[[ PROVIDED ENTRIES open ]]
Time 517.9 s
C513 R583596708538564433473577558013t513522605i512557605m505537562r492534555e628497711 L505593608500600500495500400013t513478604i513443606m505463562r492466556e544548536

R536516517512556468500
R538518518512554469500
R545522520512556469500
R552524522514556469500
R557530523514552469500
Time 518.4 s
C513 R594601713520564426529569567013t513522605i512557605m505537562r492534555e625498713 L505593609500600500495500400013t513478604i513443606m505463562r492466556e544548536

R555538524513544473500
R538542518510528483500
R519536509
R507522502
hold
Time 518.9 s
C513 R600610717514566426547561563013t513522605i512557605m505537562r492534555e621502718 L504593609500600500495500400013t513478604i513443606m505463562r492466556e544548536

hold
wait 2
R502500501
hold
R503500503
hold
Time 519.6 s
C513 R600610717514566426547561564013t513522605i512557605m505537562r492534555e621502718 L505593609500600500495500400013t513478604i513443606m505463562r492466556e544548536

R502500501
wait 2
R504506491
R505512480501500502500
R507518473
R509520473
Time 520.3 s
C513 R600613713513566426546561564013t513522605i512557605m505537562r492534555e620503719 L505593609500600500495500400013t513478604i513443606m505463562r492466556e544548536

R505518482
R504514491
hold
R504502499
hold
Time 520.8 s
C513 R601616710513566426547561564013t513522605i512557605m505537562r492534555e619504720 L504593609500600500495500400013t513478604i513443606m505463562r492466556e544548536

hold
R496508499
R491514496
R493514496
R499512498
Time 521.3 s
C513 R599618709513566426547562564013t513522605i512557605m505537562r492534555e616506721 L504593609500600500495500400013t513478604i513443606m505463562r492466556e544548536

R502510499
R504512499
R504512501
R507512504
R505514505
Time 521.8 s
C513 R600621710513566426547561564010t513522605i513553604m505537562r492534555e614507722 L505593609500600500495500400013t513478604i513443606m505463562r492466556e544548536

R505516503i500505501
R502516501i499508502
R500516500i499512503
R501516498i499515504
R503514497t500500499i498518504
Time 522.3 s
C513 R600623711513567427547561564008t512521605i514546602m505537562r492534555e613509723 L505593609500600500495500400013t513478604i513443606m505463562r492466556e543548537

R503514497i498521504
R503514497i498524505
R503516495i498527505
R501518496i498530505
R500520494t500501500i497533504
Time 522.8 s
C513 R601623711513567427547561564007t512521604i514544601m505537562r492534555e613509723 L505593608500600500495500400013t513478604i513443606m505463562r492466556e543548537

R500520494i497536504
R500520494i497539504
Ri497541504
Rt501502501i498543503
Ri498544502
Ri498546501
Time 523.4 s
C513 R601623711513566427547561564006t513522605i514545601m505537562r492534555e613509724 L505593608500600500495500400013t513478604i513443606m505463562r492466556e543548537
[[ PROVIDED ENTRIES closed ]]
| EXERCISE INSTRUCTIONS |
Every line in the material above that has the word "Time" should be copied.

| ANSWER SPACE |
Time 517.9 s
Time 518.4 s
Time 518.9 s
Time 519.6 s
Time 520.3 s
Time 520.8 s
Time 521.3 s
Time 521.8 s
Time 522.3 s
Time 522.8 s
Time 523.4 s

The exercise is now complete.